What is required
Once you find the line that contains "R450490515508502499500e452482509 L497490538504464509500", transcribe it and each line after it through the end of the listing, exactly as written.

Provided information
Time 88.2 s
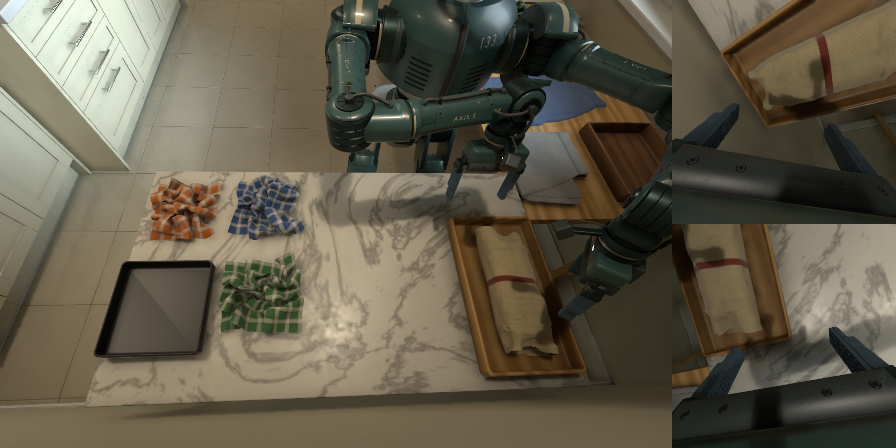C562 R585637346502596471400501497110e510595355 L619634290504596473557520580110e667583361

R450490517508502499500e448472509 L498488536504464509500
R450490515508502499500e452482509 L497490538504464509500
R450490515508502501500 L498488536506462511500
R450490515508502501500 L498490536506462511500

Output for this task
R450490515508502499500e452482509 L497490538504464509500
R450490515508502501500 L498488536506462511500
R450490515508502501500 L498490536506462511500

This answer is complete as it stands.